Although supervised machine learning is popular for information extraction from clinical notes, creating large annotated datasets requires extensive domain expertise and is time-consuming. Meanwhile, large language models (LLMs) have demonstrated promising transfer learning capability. In this study, we explored whether recent LLMs could reduce the need for large-scale data annotations.

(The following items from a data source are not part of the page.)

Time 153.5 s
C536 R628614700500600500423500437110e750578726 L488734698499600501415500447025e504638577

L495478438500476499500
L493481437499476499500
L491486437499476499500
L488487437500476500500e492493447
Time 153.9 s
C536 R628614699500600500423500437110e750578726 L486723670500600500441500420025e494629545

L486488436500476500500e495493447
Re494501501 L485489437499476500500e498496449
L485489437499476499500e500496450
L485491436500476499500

We curated a dataset of 769 breast cancer pathology reports, manually labeled with 12 categories, to compare zero-shot classification capability of the following LLMs: GPT-4, GPT-3.5, Starling, and ClinicalCamel, with task-specific supervised classification performance of 3 models: random forests, long short-term memory networks with attention (LSTM-Att), and the UCSF-BERT model.

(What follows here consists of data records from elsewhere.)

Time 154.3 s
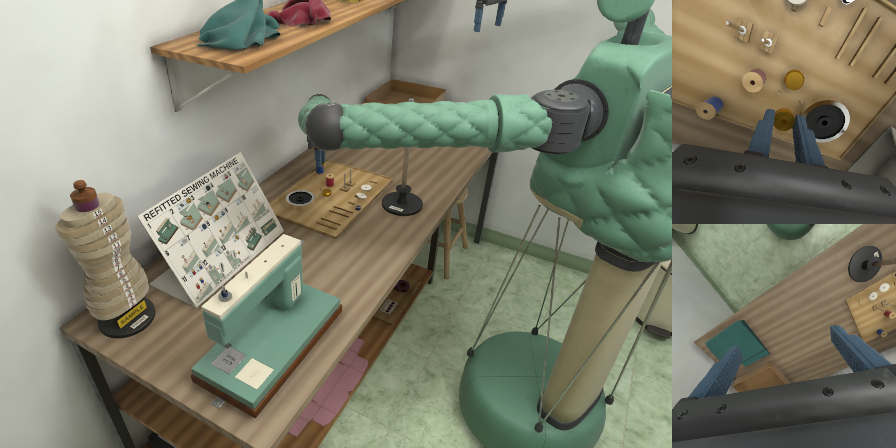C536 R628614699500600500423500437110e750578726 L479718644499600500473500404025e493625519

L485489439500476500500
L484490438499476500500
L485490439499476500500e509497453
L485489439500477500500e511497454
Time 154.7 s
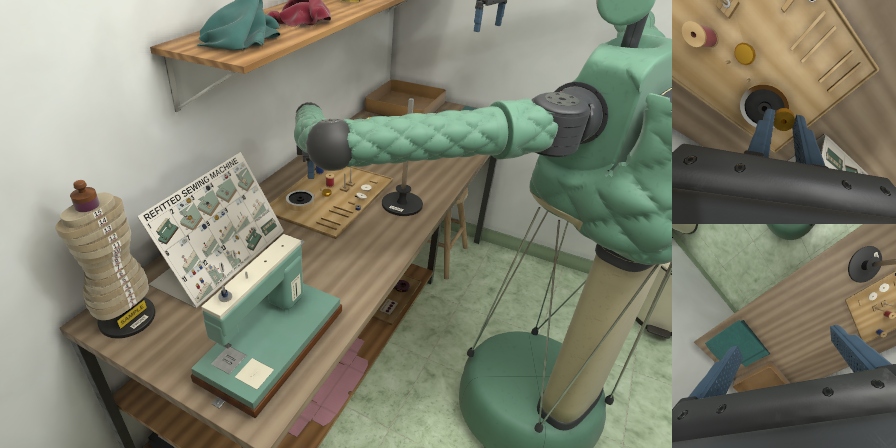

Across all 12 tasks, the GPT-4 model performed either significantly better than or as well as the best supervised model, LSTM-Att (average macro F1-score of 0.86 vs 0.75), with advantage on tasks with high label imbalance. Other LLMs demonstrated poor performance. Frequent GPT-4 error categories included incorrect inferences from multiple samples and from history, and complex task design, and several LSTM-Att errors were related to poor generalization to the test set.
On tasks where large annotated datasets cannot be easily collected, LLMs can reduce the burden of data labeling. However, if the use of LLMs is prohibitive, the use of simpler models with large annotated datasets can provide comparable results.
GPT-4 demonstrated the potential to speed up the execution of clinical NLP studies by reducing the need for large annotated datasets. This may increase the utilization of NLP-based variables and outcomes in clinical studies.
尽管监督机器学习在从临床记录中提取信息方面很受欢迎,但创建大型标注数据集需要广泛的领域专业知识并且耗时。同时,大型语言模型(LLM)已经表现出了有前途的迁移学习能力。在这项研究中,我们探讨了最近的 LLM 是否可以减少对大规模数据标注的需求。
我们整理了一个包含 769 份乳腺癌病理报告的数据集,这些报告手动标记了 12 个类别,以比较以下 LLM 的零样本分类能力:GPT-4、GPT-3.5、Starling 和 ClinicalCamel,以及 3 个模型的特定任务监督分类性能:随机森林、带注意力的长短时记忆网络(LSTM-Att)和 UCSF-BERT 模型。
在所有 12 个任务中,GPT-4 模型的表现要么明显优于最佳监督模型 LSTM-Att(平均宏 F1 得分为 0.86 对 0.75),要么与最佳监督模型相当,在标签不平衡度高的任务中具有优势。其他 LLM 表现不佳。GPT-4 常见的错误类别包括从多个样本和历史记录中进行不正确的推断,以及复杂的任务设计,而 LSTM-Att 的几个错误与对测试集的泛化能力差有关。
在难以轻松收集大型标注数据集的任务中,LLM 可以减少数据标注的负担。然而,如果使用 LLM 不可行,那么使用带有大型标注数据集的更简单模型可以提供相当的结果。
GPT-4 通过减少对大型标注数据集的需求,展示了加快临床 NLP 研究执行速度的潜力。这可能会增加基于 NLP 的变量和结果在临床研究中的利用。